Minimizó la pandemia

Suele ser contraproducente escupir al cielo, dice un viejo adagio, y esa dicotomía del mensaje se puede aplicar a Trump, quien ahora, junto a su esposa, se encuentra consignado a una cuarentena obligatoria justo cuando falta un mes y un día para los comicios del 3 de noviembre. La pandemia por covid-19 que en Estados Unidos tiene infectados a más de 7 millones de personas -incluyendo a Trump en la estadística- y le ha costado la vida a unas 208 mil, es causa de reprobación del trabajo del presidente por parte de su ciudadanía, de acuerdo con las encuestas.
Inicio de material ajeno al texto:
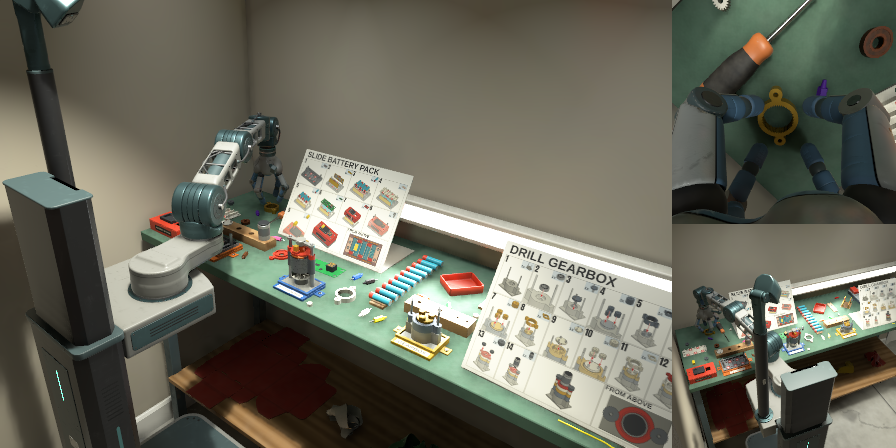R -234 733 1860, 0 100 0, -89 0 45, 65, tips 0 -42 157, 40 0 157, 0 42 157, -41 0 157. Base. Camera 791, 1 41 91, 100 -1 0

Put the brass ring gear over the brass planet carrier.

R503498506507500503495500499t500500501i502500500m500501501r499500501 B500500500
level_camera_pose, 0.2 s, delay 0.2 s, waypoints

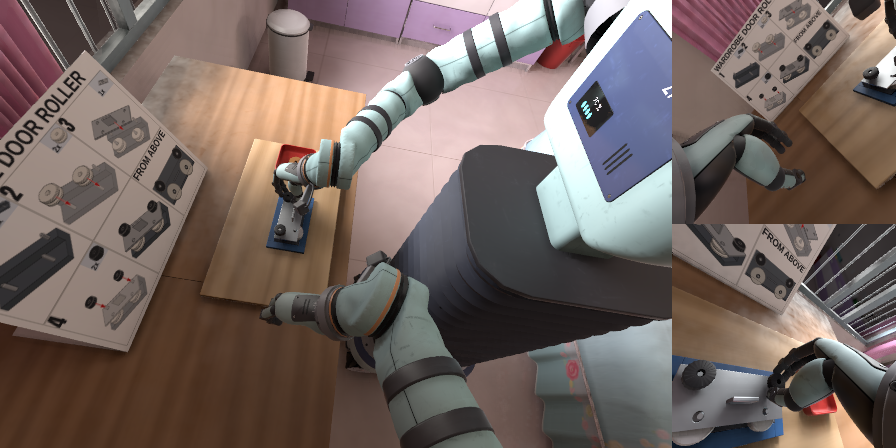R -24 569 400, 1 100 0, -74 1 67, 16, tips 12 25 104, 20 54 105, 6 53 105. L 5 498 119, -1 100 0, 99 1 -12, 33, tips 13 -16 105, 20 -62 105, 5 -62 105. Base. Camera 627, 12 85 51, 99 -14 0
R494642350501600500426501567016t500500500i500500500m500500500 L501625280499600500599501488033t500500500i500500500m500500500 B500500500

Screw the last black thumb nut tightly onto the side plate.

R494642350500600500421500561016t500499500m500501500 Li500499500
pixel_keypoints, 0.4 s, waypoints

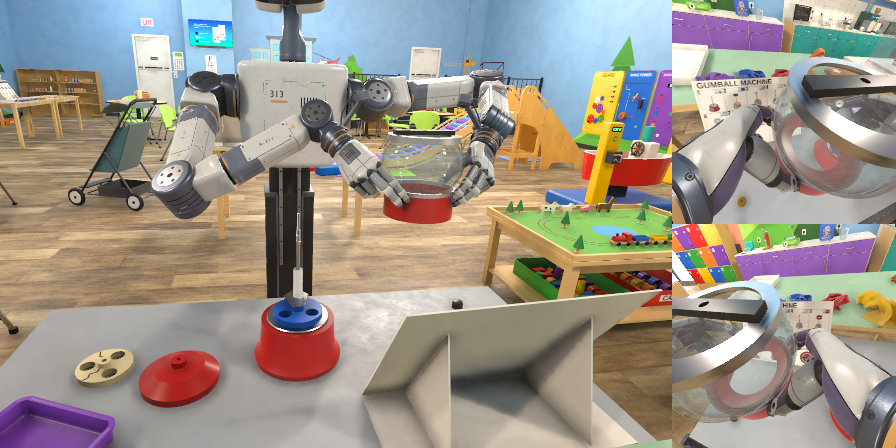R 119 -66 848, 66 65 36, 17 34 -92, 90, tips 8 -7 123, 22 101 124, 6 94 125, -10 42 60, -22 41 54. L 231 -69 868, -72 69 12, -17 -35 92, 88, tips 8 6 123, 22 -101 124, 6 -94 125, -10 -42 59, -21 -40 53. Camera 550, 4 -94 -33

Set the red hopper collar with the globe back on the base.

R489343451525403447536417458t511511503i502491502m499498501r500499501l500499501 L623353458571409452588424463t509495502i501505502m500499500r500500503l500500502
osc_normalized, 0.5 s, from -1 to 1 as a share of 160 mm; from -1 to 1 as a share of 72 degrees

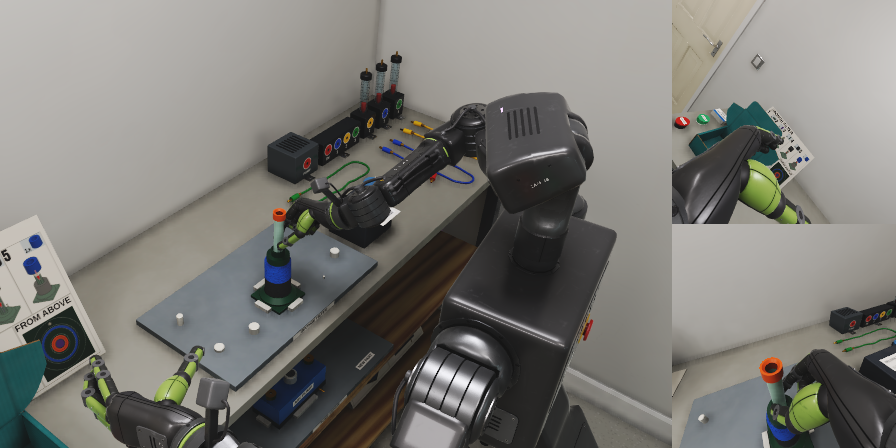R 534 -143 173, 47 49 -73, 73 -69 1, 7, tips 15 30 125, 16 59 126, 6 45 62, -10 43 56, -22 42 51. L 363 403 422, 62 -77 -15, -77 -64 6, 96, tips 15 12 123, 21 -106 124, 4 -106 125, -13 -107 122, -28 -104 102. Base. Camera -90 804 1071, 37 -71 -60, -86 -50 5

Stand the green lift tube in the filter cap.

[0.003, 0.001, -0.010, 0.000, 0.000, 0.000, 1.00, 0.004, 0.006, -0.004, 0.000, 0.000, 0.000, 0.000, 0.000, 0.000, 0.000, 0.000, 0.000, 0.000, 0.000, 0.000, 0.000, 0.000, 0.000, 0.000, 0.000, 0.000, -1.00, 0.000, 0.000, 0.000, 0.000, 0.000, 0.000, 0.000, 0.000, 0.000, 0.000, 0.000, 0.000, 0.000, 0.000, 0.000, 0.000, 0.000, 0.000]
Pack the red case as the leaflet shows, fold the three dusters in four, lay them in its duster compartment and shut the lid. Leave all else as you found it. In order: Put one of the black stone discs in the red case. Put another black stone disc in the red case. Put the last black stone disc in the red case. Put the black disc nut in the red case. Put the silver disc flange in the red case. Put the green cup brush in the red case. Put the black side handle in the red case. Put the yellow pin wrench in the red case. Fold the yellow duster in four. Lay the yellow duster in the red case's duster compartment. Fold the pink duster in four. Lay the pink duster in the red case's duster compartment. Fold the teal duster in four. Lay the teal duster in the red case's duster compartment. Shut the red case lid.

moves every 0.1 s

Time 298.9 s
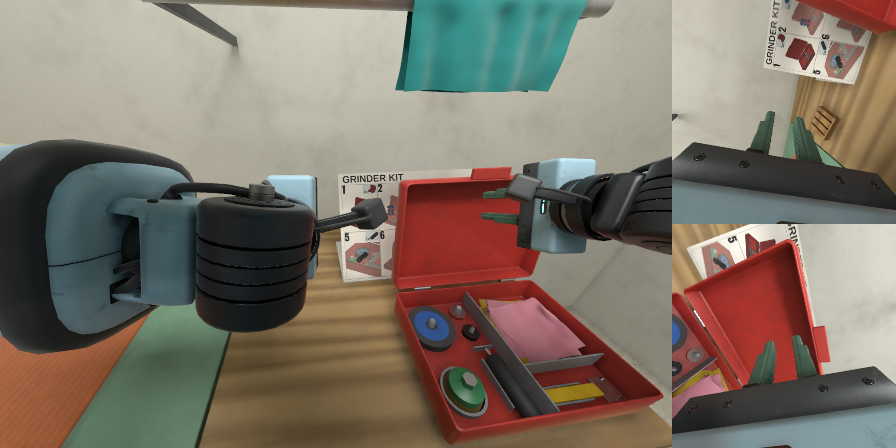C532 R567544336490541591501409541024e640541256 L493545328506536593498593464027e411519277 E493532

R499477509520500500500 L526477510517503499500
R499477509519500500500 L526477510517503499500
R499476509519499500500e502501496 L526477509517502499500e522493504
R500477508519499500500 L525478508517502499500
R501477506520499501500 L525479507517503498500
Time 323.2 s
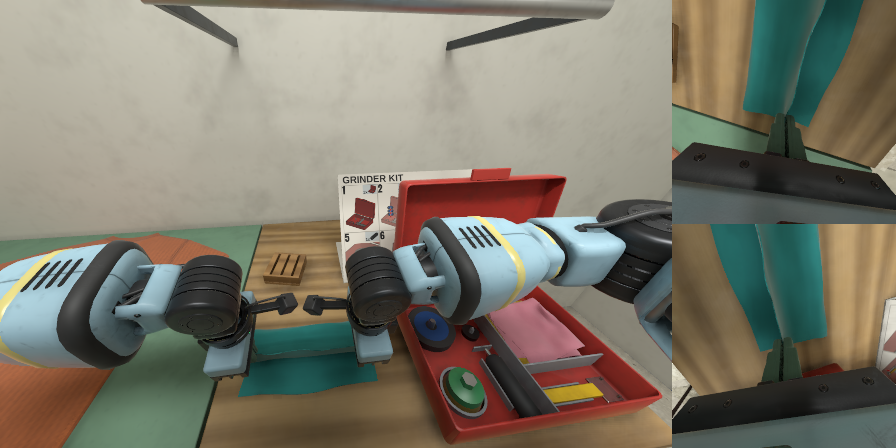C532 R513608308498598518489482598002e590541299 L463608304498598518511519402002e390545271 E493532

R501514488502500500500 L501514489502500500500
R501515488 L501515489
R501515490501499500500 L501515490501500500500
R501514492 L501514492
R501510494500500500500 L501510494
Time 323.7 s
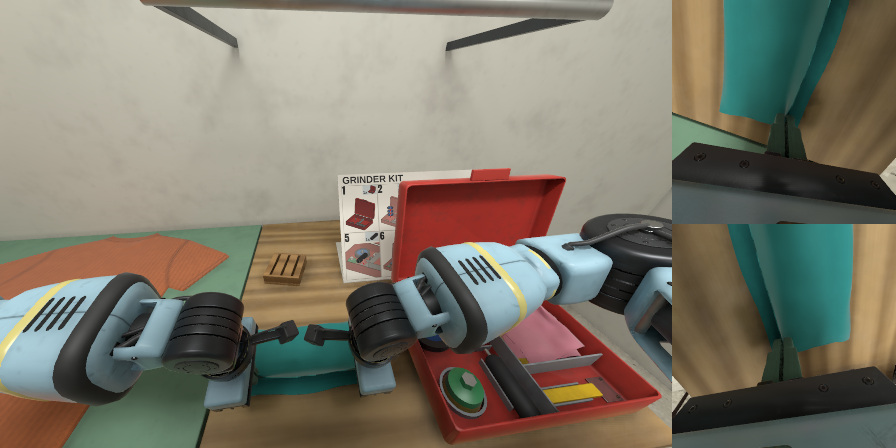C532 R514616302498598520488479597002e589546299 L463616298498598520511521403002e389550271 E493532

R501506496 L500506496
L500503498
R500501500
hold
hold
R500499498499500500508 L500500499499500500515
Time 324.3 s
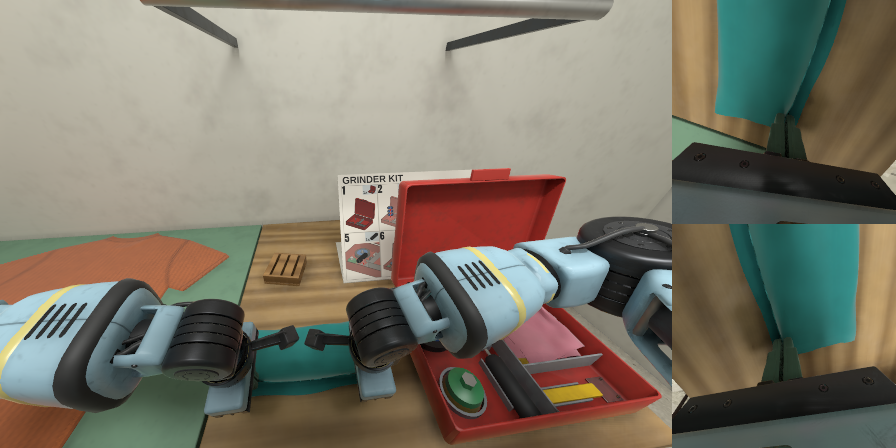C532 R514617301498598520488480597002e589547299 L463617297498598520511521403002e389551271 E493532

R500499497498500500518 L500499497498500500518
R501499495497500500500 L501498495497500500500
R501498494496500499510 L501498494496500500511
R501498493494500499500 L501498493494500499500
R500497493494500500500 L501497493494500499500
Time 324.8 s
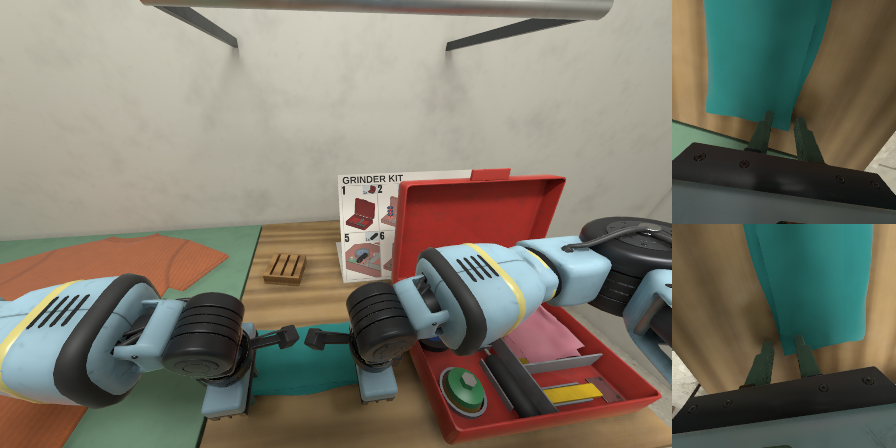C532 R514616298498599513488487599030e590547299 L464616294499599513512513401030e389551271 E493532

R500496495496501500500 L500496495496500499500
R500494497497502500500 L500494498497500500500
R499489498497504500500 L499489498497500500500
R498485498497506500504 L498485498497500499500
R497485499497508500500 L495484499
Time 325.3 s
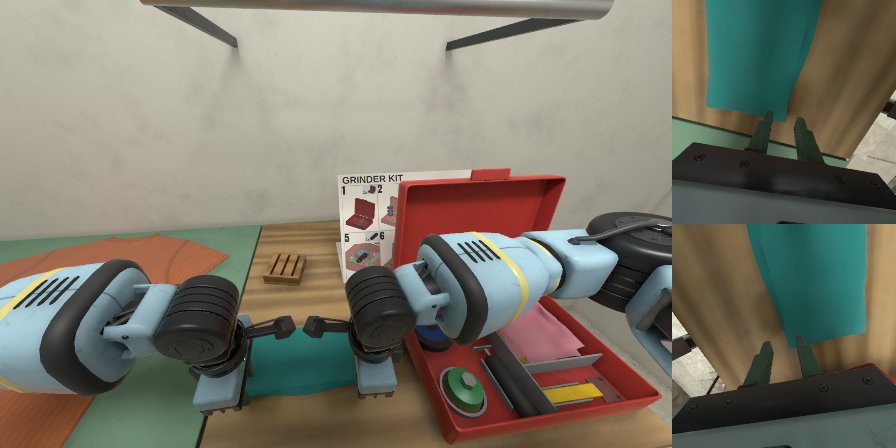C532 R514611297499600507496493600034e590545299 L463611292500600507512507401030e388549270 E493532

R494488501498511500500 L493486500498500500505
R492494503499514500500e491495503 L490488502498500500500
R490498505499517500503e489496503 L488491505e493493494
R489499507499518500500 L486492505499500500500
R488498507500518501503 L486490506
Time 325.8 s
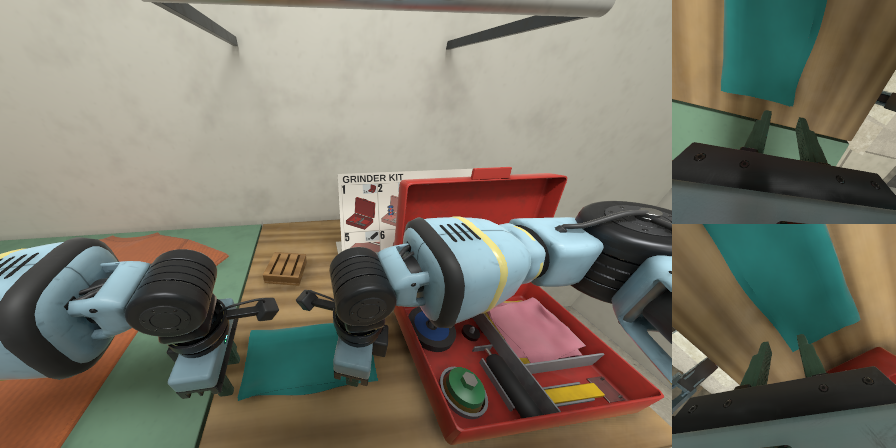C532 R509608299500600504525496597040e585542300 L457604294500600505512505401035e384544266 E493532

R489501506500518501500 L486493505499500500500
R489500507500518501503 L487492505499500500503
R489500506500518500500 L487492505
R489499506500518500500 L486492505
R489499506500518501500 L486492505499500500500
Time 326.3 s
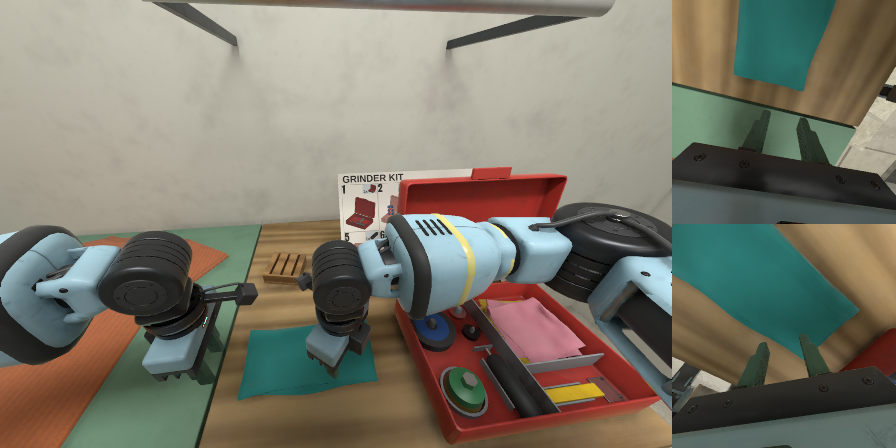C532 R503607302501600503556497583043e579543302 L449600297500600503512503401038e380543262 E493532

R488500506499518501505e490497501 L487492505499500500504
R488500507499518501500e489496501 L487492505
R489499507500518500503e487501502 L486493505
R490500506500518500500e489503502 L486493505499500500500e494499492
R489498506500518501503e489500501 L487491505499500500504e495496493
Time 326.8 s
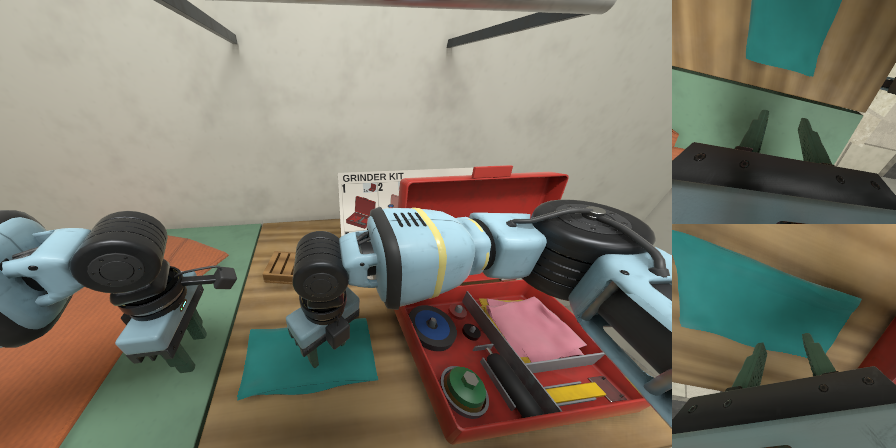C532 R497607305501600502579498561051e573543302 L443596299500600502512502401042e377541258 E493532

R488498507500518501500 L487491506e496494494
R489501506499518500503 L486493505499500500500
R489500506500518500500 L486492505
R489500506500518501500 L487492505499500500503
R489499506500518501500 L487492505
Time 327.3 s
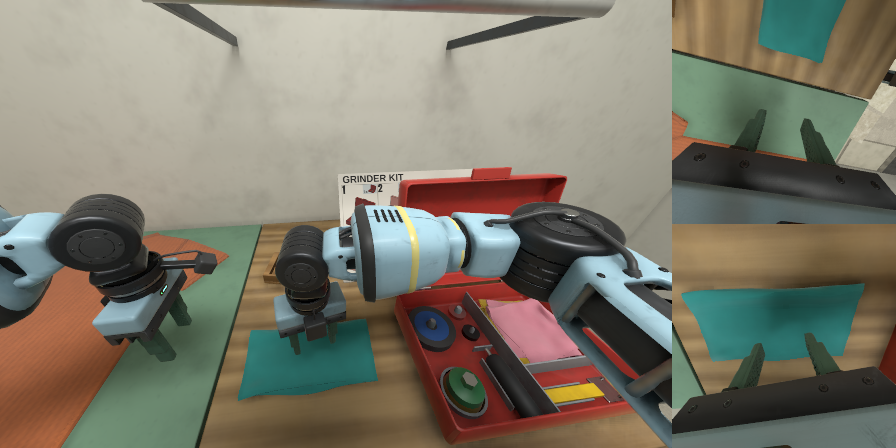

El descrédito de Trump por su manejo de la crisis de salud aumentó cuando se dio a conocer que, para contribuir al libro “Rabia”, del connotado periodista y escritor Bob Woodward, el presidente reconoció haber minimizado la magnitud de la mortandad que acarrearía el virus. El periódico The Washington Post, del que Woodward fue director editorial, develó las grabaciones de las entrevistas que concedió el presidente al autor de “Rabia”, en las que se confirma sin temor a dudas la decisión de Trump de ocultar a su sociedad la letalidad del coronavirus.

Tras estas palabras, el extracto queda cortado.